Consider Hero’s Formula for calculating the area of a triangle based on its side lengths. One form of it is \(T=\frac{1}{4}\sqrt{(a^2 + b^2 + c^2)^2 – 2(a^4 + b^4 + c^4)}\). For sake of example, take the case where two sides are 1 unit long. This gives us: \[T=\frac{1}{4}\sqrt{(1 + 1 + c^2)^2 – 2(1 + 1 + c^4)}\\ = \frac{1}{4}\sqrt{(2 + c^2)^2 – 2(2 + c^4)} \\ = \frac{1}{4}\sqrt{4 + 4c^2 + c^4 – 4 – 2c^4} \\ = \frac{1}{4}\sqrt{4c^2 – c^4} \\ = \frac{c}{4}\sqrt{4 – c^2}\]

We can see right away that the roots are at 0 (\(\frac{0}{4} = 0 \)) and 2 (\(\sqrt{4 – 2^2} = 0\)). Graphing this, we see that the area starts at 0, rises to a peak, then falls back to 0 as we vary the length of the third side. In this case, the maximum is at \(\sqrt{2}\), meaning that the triangle with the largest size with two sides 1 unit long is a right triangle, and the area of this triangle is 0.5.

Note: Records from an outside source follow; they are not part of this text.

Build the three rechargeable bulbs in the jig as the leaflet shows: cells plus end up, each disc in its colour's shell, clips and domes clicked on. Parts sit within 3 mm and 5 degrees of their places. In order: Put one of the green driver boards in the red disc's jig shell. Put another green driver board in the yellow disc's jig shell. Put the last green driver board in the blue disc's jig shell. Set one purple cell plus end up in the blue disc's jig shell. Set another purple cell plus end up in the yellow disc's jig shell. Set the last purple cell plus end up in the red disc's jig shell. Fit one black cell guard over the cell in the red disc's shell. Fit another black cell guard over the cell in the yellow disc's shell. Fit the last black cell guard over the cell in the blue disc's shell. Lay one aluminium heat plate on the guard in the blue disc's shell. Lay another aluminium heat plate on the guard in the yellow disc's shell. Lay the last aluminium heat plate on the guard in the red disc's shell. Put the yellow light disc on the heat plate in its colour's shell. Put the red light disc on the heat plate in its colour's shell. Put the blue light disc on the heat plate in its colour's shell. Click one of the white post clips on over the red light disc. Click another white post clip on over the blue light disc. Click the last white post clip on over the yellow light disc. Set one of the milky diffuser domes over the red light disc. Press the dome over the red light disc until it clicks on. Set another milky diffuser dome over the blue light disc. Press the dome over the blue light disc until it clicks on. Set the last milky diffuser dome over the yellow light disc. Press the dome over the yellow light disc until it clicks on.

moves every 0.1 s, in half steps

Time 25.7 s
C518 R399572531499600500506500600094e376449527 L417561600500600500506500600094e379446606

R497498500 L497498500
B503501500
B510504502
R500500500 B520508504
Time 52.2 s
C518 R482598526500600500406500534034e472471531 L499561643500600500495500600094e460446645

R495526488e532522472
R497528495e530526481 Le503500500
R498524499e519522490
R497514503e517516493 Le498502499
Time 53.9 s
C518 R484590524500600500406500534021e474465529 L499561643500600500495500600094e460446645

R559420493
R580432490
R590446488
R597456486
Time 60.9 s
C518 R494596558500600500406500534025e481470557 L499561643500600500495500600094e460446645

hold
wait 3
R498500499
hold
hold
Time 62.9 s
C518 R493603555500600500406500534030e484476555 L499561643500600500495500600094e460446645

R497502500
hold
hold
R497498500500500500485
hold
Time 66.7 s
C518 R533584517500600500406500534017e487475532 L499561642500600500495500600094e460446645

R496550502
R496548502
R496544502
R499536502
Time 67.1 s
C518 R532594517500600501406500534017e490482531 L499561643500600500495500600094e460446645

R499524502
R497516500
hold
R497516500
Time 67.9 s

If we instead use sides of 1 and 2, Hero’s Formula gives us \(T = \frac{1}{4}\sqrt{10c^2 – c^4 – 9}\) as the area, which has a maximum at \(\sqrt{5}\)… again, a right triangle. As we would expect, the roots of \(10c^2 – c^4 – 9\) are at 1 and 3: \[10c^2 – c^4 – 9 = 0 \Rightarrow \\ 10c^2 – c^4 = 9 \\ c^2(10 – c^2) = 9 \\ c = 1 \supset 1(10 -1) = 1(9) = 9 \\ c = 3 \supset 3^2(10 – 3^2) = 9(10 -9) = 9(1) = 9\]

Indeed, it also makes sense that the triangle with greatest area with two given side lengths is a right triangle. The area of a triangle is one-half its width times its altitude. Take one of the known legs to be its constant width; that means as the other leg sweeps around, the altitude changes. The point at which the altitude is greatest is the point at which the two legs are at right angles.

So, where \(h_1 = \sqrt{s_1^2 + s_2^2}\), there will be no other triangle with the same side lengths \(s_1\) and \(s_2\) and the same area. For all other \(h_1\) that form a valid triangle with \(s_1\) and \(s_2\), there will be exactly one \(h_2\) that forms a triangle with \(s_1\) and \(s_2\) of the same area.

Note that this has an interesting ramification with infinity. \(\sqrt{s_1^2 + s_2^2} – |s_1 – s_2|\) is smaller than \(s_1 + s_2 – \sqrt{s_1^2 + s_2^2}\). However, even though the gaps are different, each point in the first interval matches to exactly one point in the second interval. Infinity is weird that way: When we match an infinite number of points in one set to an infinite number of points in another set, we can do it one-to-one even though the two sets don’t seem to be the same “size”. This nuanced understanding of infinity belongs more in the arena of calculus than to that of geometry.